It is not difficult for humans to play yoyo while it is a challenging problem for robots. The yoyo dynamics are hard to model precisely due to discontinuity, friction, and deformation. Moreover, playing yoyo is a time-critical task that requires the controller to inject energy into the system based on sensor feedback in real-time. This project focuses on developing a ROS software pipeline with hardware experiment for using a robot arm to play yoyo. This project is just one part of a larger research project Teaching a robot to play yoyo from demonstrations.
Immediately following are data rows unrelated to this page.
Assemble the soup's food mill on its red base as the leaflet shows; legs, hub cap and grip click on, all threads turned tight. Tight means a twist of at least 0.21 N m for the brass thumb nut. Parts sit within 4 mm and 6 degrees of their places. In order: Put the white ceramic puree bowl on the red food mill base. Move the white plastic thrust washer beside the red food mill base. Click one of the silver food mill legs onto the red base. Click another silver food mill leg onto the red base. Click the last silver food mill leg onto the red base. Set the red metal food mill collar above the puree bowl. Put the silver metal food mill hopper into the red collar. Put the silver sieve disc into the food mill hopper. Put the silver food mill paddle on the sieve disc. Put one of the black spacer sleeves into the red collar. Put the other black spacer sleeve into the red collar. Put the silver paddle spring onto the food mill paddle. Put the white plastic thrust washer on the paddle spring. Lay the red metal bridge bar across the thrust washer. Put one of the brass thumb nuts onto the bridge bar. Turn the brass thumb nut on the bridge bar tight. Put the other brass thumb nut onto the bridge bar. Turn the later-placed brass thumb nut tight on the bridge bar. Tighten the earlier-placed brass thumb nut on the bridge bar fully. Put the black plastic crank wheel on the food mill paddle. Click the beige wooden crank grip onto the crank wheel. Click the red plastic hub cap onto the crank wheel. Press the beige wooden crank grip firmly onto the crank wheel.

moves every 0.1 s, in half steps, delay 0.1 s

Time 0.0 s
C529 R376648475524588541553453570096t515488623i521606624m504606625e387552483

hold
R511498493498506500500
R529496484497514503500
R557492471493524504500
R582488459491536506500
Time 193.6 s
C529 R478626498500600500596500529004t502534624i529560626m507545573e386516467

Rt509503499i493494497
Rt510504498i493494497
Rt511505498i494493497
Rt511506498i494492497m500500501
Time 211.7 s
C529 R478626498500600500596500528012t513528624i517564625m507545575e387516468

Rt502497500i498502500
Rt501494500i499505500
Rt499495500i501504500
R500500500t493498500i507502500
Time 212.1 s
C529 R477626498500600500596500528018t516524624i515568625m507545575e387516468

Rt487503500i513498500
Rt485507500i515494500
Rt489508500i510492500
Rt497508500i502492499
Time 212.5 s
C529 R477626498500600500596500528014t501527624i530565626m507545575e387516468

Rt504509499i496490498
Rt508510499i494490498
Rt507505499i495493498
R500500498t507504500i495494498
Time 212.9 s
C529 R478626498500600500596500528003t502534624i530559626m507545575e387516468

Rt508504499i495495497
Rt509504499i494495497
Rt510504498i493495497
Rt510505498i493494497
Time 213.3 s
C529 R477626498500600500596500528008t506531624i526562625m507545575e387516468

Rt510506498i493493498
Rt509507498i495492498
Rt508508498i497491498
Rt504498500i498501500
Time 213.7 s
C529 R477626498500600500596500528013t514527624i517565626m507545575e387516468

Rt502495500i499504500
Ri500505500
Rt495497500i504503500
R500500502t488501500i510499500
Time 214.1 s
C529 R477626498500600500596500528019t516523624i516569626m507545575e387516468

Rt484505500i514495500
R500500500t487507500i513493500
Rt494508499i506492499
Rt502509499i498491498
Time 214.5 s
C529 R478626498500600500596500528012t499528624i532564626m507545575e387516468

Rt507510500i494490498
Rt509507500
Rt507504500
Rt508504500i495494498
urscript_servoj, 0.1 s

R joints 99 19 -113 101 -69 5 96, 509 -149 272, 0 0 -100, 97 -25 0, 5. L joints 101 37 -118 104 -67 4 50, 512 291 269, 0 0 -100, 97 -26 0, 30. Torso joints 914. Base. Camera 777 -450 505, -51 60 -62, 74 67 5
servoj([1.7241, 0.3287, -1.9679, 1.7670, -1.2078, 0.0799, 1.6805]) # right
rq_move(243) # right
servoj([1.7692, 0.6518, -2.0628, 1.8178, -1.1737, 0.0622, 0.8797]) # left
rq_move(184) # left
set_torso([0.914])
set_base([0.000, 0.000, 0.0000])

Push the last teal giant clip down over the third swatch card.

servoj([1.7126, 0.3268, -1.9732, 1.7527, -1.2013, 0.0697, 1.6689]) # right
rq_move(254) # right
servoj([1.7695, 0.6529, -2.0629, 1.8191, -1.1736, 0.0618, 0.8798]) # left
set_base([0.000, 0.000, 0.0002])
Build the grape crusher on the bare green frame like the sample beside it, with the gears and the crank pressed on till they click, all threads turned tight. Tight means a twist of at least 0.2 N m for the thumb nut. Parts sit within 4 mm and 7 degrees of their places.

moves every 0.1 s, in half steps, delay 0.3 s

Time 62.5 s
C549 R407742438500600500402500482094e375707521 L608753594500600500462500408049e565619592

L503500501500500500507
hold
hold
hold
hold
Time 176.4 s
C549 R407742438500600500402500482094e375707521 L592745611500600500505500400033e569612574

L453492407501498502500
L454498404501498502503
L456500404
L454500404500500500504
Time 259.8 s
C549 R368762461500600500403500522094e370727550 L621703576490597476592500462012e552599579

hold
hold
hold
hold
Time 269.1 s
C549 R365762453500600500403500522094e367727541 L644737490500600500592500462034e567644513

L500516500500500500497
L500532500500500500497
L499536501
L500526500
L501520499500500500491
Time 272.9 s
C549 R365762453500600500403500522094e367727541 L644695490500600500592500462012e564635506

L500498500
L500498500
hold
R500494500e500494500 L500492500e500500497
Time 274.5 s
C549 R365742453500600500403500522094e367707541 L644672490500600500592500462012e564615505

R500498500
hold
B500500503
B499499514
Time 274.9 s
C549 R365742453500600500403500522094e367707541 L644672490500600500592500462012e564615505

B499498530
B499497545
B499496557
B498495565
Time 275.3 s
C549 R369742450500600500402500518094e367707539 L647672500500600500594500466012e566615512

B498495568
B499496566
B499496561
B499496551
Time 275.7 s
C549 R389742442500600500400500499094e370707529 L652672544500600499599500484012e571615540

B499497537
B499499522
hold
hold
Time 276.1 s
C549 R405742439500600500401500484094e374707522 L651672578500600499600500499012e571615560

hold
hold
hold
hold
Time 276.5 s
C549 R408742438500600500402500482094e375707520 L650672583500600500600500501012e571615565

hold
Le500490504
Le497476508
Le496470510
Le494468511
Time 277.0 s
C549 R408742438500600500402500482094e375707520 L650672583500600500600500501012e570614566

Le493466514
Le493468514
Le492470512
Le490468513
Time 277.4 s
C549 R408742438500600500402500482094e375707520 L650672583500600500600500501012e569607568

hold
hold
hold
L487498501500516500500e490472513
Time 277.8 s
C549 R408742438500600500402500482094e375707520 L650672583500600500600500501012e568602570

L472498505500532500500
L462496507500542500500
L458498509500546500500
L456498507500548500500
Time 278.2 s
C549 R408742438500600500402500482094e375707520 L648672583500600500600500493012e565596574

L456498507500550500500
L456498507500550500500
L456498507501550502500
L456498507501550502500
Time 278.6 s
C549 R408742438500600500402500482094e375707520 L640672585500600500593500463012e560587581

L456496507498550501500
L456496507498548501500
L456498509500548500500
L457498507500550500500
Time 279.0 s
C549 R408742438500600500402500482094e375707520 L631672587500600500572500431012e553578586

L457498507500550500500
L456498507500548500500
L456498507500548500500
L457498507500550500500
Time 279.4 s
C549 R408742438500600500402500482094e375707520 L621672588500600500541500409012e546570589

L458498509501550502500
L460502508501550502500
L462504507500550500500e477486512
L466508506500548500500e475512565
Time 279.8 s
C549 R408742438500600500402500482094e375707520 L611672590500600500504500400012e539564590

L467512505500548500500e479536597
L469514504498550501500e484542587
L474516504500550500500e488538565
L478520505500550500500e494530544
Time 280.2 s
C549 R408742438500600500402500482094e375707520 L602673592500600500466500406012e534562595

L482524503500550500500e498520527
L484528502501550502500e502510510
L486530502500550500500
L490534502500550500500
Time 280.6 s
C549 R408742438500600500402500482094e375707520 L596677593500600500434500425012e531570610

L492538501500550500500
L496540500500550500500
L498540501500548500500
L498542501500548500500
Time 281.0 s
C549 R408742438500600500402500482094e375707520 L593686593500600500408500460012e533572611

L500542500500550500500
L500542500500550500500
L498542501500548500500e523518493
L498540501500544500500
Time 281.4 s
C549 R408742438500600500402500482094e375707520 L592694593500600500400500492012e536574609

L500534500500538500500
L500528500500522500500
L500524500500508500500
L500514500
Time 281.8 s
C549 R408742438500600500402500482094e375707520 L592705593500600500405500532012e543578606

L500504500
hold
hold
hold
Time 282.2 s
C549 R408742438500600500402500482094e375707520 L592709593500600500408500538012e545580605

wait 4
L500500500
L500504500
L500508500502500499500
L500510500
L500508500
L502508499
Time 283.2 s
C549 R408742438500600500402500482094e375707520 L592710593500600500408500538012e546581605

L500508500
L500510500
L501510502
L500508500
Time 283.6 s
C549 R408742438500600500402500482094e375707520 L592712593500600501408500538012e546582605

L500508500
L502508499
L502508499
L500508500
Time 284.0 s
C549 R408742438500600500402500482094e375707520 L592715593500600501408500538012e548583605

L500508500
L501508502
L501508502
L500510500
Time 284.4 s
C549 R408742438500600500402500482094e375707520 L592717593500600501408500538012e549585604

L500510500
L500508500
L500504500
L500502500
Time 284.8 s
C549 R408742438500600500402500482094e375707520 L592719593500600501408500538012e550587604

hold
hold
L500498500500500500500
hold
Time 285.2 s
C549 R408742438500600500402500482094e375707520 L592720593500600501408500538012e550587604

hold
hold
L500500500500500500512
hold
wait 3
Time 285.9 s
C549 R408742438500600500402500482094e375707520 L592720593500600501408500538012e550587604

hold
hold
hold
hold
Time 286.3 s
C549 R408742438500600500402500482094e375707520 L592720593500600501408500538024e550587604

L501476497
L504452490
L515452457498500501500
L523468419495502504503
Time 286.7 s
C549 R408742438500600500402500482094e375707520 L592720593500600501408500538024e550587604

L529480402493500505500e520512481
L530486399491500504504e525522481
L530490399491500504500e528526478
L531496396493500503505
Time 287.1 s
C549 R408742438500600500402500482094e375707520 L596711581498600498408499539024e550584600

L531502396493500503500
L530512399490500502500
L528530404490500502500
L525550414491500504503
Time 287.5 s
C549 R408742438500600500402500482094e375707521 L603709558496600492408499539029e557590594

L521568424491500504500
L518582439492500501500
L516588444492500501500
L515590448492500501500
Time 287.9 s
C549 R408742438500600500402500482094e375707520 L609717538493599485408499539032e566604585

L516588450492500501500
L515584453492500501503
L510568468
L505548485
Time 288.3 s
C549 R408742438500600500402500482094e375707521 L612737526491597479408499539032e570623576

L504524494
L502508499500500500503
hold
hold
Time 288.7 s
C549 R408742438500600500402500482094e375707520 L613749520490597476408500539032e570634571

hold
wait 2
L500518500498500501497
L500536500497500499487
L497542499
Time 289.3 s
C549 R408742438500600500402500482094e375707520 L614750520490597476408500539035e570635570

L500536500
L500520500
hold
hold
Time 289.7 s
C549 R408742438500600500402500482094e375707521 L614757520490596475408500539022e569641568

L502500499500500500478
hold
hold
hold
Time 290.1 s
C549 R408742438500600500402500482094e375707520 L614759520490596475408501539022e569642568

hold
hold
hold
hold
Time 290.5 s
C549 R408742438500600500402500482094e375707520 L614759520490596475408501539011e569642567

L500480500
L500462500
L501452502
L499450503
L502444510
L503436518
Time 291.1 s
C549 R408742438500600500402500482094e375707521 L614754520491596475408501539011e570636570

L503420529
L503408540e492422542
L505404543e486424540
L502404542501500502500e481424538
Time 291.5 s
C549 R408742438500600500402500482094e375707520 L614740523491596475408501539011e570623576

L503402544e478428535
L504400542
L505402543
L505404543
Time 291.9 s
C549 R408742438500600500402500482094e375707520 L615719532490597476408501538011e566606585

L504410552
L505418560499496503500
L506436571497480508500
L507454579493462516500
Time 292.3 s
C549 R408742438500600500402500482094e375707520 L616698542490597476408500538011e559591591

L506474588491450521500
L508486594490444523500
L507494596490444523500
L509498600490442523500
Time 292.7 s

The idea for the visual feedback controller and model mainly comes from the two papers [1] and [2]:
Demo Video:
The yoyo parameters are encoded in dimensionless constants
$\eta \doteq \frac{m r^{2}}{I+m r^{2}}$, $\quad \gamma \doteq \frac{\eta}{r}$, $e_{e q}=1-2 \eta$
where $m$ is the mass, $r$ is the axle radius, $I$ is the angular moment of the yoyo, and $e_{e q}$ is the restitution coefficient from [2]
It is important to understand the key movement for yoyo playing. At the time instant when yoyo hits the bottom, the hand or the end-effector should be in an upward motion [1][2]. Therefore, the end-effector needs to start moving upward once the yoyo is below a specific height until the yoyo hits the bottom. We also use the yoyo motion model from [1]
$\ddot{\theta}=-\gamma(g+\ddot{h})$
$y(t)=h(t)-L+r \theta(t), \theta(t)>0$
$\dot{\theta}\left(t_{j}^{+}\right)=-e_{e q} \dot{\theta}\left(t_{j}^{-}\right), \quad \theta\left(t_{j}\right)=0 ; \quad j=1,2, \cdots$
where $\theta(t)$ is the yoyo rotation angle, $y(t)$ is the yoyo position from the ground, $h(t)$ is the end-effector position from the ground, and $L$ is the length of the string.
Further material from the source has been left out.